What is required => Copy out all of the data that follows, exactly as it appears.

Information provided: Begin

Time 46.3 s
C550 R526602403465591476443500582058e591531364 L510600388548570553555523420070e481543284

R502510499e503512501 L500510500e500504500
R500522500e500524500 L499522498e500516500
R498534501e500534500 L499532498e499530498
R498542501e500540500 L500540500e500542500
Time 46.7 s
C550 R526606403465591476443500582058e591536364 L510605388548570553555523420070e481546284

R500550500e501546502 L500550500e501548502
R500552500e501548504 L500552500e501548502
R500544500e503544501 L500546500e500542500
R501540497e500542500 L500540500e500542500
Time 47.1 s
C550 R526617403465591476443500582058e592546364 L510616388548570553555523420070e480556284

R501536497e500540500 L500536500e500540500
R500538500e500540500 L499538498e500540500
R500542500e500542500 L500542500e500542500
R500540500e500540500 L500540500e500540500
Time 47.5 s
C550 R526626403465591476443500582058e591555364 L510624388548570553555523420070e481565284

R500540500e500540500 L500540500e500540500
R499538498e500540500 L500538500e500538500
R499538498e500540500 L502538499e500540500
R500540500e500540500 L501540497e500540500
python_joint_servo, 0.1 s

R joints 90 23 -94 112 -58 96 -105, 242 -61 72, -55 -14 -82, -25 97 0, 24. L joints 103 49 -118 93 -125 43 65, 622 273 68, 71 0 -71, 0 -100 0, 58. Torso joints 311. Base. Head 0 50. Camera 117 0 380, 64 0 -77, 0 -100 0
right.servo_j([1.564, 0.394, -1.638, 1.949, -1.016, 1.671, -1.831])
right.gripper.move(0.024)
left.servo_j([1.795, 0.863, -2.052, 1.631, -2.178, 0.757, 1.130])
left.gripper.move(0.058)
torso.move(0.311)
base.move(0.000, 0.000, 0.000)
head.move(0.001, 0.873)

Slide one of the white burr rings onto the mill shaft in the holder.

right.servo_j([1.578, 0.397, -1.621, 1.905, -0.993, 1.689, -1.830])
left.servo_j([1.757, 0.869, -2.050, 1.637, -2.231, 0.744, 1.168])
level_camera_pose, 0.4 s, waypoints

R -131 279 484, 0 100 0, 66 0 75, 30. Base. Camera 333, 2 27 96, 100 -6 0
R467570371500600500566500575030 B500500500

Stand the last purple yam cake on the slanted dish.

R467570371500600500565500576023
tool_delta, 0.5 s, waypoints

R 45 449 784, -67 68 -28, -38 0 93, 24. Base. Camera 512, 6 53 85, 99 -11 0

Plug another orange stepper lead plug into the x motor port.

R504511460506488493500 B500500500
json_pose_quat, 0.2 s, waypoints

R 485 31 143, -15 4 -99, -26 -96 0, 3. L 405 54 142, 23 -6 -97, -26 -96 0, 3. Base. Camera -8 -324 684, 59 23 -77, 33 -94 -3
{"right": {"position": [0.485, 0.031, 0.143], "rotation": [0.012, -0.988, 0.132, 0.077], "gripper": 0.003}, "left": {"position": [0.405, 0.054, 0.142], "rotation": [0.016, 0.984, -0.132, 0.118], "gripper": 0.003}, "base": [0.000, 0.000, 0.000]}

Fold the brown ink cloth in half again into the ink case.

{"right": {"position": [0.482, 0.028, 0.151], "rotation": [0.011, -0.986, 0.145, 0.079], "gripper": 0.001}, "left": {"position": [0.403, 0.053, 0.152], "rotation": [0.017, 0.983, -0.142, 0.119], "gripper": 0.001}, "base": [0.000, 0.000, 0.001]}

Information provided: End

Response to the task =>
Time 46.3 s
C550 R526602403465591476443500582058e591531364 L510600388548570553555523420070e481543284

R502510499e503512501 L500510500e500504500
R500522500e500524500 L499522498e500516500
R498534501e500534500 L499532498e499530498
R498542501e500540500 L500540500e500542500
Time 46.7 s
C550 R526606403465591476443500582058e591536364 L510605388548570553555523420070e481546284

R500550500e501546502 L500550500e501548502
R500552500e501548504 L500552500e501548502
R500544500e503544501 L500546500e500542500
R501540497e500542500 L500540500e500542500
Time 47.1 s
C550 R526617403465591476443500582058e592546364 L510616388548570553555523420070e480556284

R501536497e500540500 L500536500e500540500
R500538500e500540500 L499538498e500540500
R500542500e500542500 L500542500e500542500
R500540500e500540500 L500540500e500540500
Time 47.5 s
C550 R526626403465591476443500582058e591555364 L510624388548570553555523420070e481565284

R500540500e500540500 L500540500e500540500
R499538498e500540500 L500538500e500538500
R499538498e500540500 L502538499e500540500
R500540500e500540500 L501540497e500540500
python_joint_servo, 0.1 s

R joints 90 23 -94 112 -58 96 -105, 242 -61 72, -55 -14 -82, -25 97 0, 24. L joints 103 49 -118 93 -125 43 65, 622 273 68, 71 0 -71, 0 -100 0, 58. Torso joints 311. Base. Head 0 50. Camera 117 0 380, 64 0 -77, 0 -100 0
right.servo_j([1.564, 0.394, -1.638, 1.949, -1.016, 1.671, -1.831])
right.gripper.move(0.024)
left.servo_j([1.795, 0.863, -2.052, 1.631, -2.178, 0.757, 1.130])
left.gripper.move(0.058)
torso.move(0.311)
base.move(0.000, 0.000, 0.000)
head.move(0.001, 0.873)

Slide one of the white burr rings onto the mill shaft in the holder.

right.servo_j([1.578, 0.397, -1.621, 1.905, -0.993, 1.689, -1.830])
left.servo_j([1.757, 0.869, -2.050, 1.637, -2.231, 0.744, 1.168])
level_camera_pose, 0.4 s, waypoints

R -131 279 484, 0 100 0, 66 0 75, 30. Base. Camera 333, 2 27 96, 100 -6 0
R467570371500600500566500575030 B500500500

Stand the last purple yam cake on the slanted dish.

R467570371500600500565500576023
tool_delta, 0.5 s, waypoints

R 45 449 784, -67 68 -28, -38 0 93, 24. Base. Camera 512, 6 53 85, 99 -11 0

Plug another orange stepper lead plug into the x motor port.

R504511460506488493500 B500500500
json_pose_quat, 0.2 s, waypoints

R 485 31 143, -15 4 -99, -26 -96 0, 3. L 405 54 142, 23 -6 -97, -26 -96 0, 3. Base. Camera -8 -324 684, 59 23 -77, 33 -94 -3
{"right": {"position": [0.485, 0.031, 0.143], "rotation": [0.012, -0.988, 0.132, 0.077], "gripper": 0.003}, "left": {"position": [0.405, 0.054, 0.142], "rotation": [0.016, 0.984, -0.132, 0.118], "gripper": 0.003}, "base": [0.000, 0.000, 0.000]}

Fold the brown ink cloth in half again into the ink case.

{"right": {"position": [0.482, 0.028, 0.151], "rotation": [0.011, -0.986, 0.145, 0.079], "gripper": 0.001}, "left": {"position": [0.403, 0.053, 0.152], "rotation": [0.017, 0.983, -0.142, 0.119], "gripper": 0.001}, "base": [0.000, 0.000, 0.001]}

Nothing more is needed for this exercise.